A British Council study, The Shape of International Education to 2025, predicts that China will remain the number one sender of international students to other countries in 2025, followed by India. Also at that ten-year mark, however, India will have the largest number of 18–22-year-olds poised to enter higher education – 119 million (an increase of 3.9 million students over 2012) – and China will have the second largest at 80 million (down from more than 115 million in 2012). The report highlights that the world’s leading study destinations – the US and UK – will continue to see their market share of internationally mobile students decline through 2025. This is largely a result of emerging study destinations claiming a greater share of international students, and of the increasing proportion of geo-local mobility. For example, 26% of Arab students studying abroad in 2012 did so within the Middle East (a jump from 12% in 1999).

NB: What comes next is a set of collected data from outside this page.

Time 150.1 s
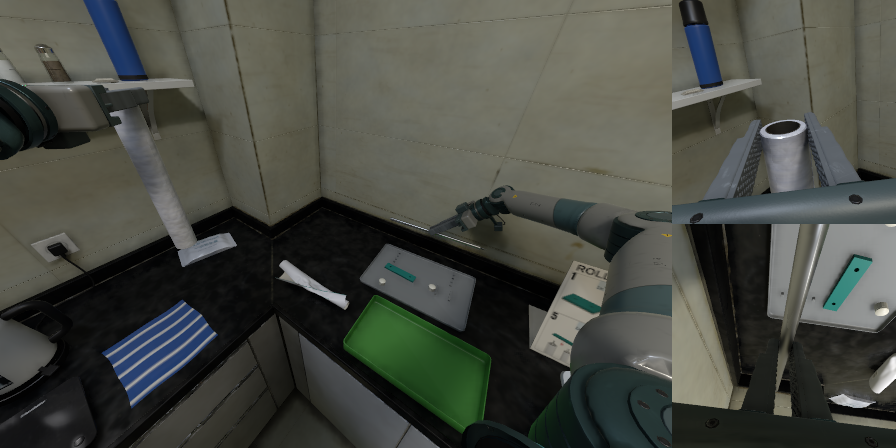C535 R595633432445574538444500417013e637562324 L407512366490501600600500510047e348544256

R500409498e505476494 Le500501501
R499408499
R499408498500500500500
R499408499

The University Innovation Alliance, a group of 11 research institutions across the country, is on track to meet its goal of increasing the number of graduates at its universities by 20% by the 2022-23 academic year. The alliance institutions will graduate 94,000 more students than they would have absent their involvement in the group, which asks institutions to graduate more students, focus on their success across the socioeconomic spectrum, share data and innovate together. The alliance formed in 2014 and its major focus areas in the first two years have been predictive analytics and intensive advising as mentor institutions bring members up to speed and "student success teams" work on each campus to get closer to goals identified by a committee of leaders across all universities in the alliance.

Higher education leaders have shifted focus from reducing costs and driving efficiencies toward using technology to enhance competitive advantage and support emerging business models — and ultimately, the institution’s main missions of education and research, according to Gartner. Gartner forecasts that worldwide higher education sector spending will grow 1.2% to reach $38.2 billion in 2016. For institutions to thrive in the increasingly competitive education ecosystem, they must become more innovative and it is often technology that will underpin that innovation. Gartner has identified the top 10 strategic technologies for the higher education sector in 2016, which are: 1. Adaptive Learning, 2. Predicative Analytics, 3. Customer relationship management (CRM), 4. Interoperability, 5. Open Microcredentials, 6. Digital Assessment, 7. Smart Machines, 8. Open Educational Resource (OER) ecosystems, 9. Listening and Sensing Technology and 10. Collaboration Technology.

The Century Foundation published the first report in a new series on college completion. The report’s author, former USED official Bob Shireman, questions the recent push by government officials to have accreditors focus more on student outcomes. The report looks at how government officials have pressed college accreditors to focus more on "student outcomes," quantifiable indicators of knowledge acquired, skills learned, degrees attained, and so on. It then argues that it is not these enumerated outcomes that are the best way to hold colleges accountable, but rather the evidence of student engagement in the curriculum—their papers, written examinations, projects, and presentations—that holds the most promise for spurring improvement in higher education.

The National Student Clearinghouse Research Center has released a new state-by-state look at nationwide college completion data that it released in the fall. Although the national completion rate for students who started at four-year public colleges fell 1.7 percentage points to 61.2% between 2008 and 2009, 15 states bucked that trend. Nationally, 32% of two-year college students graduated from a different institution from where they first enrolled; California and Texas were the most extreme examples, with more than 40 % of students doing so. And in 20 states, more than 5% of the starting cohort at four-year public colleges graduated in a different state. In 30 states, the same goes for students who started at four-year private nonprofits.